- Извини, Тутриль, разжаловалась я тут на свою судьбу… Ты не обращай внимания.
- Что ты, Долина, я вот слушаю тебя и думаю… Думаю, что ты зря жалуешься. Конечно, тебе нелегко пришлось, но оглянись, посмотри вокруг, какие люди живут здесь, в старом Нутэне.
- В старом Нутэне, которого скоро не будет, - с неожиданно грустной ноткой произнесла Долина Андреевна, тряхнула волосами и весело сказала: - А я рада, что скоро мы все будем в Кытрыне! Худо-бедно, а все же районный центр.
Рассказ Долины Андреевны разволновал Тутриля. Он хотел сказать, что во всяком движении вперед, наверное, есть какие-то издержки. Кто-то отрывается, уходит вперед, часто не ведая, куда он идет на самом деле. Отец Долины, человек горячий, увлекающийся, назвал свою дочь словом из партизанской песни, не понимая значения этого слова. Но он знал, что это хорошее слово - слово, с которым люди шли вперед, завоевывая свободу для таких, как он.
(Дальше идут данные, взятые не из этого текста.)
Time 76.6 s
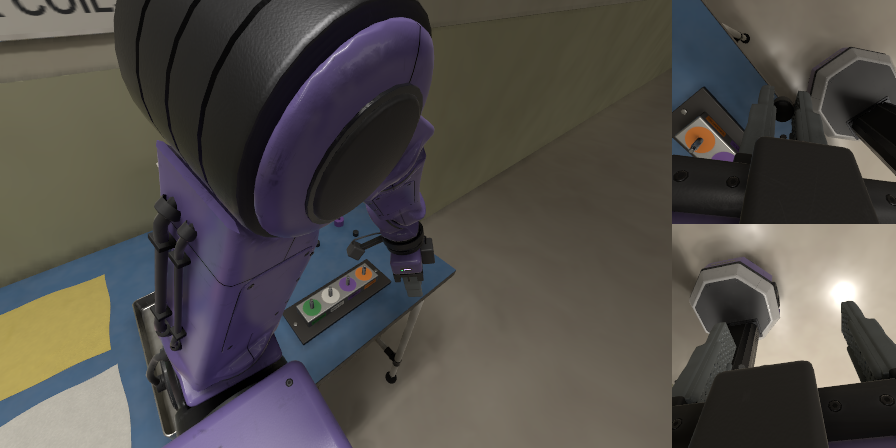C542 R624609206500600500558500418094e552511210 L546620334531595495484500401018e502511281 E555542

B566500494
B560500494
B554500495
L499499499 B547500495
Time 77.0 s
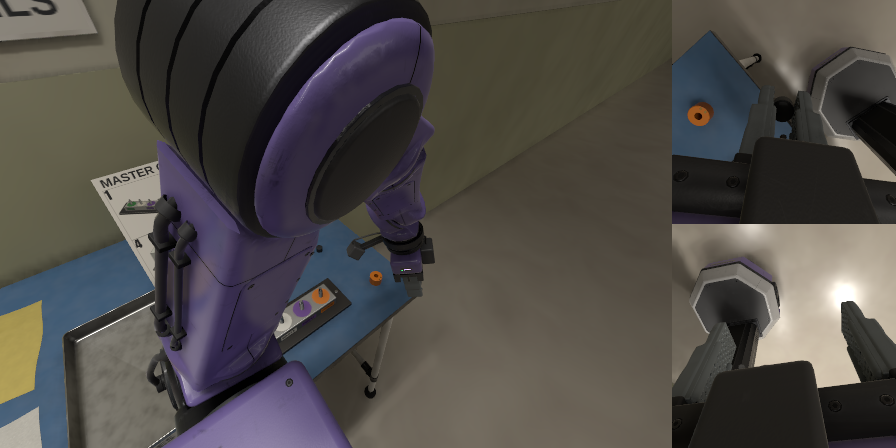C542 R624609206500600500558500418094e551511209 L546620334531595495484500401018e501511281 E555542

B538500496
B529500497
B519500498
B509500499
Потом, когда до его сознания дошло, что без русского языка невозможно в новой жизни, он стал усердным посетителем курсов, заставил всех в своей яранге изъясняться только по-русски и дочь свою учил только русскому языку, говоря при этом, что в новом обществе чукотский язык будет не нужен… В пылу спора он даже договаривался до того, что вообще всех других языков не будет… Останется один язык - язык социализма и коммунизма, великий революционный русский язык…
На этот раз пельмени получились, и Долина, несмотря на протесты, наложила Тутрилю тарелку с верхом.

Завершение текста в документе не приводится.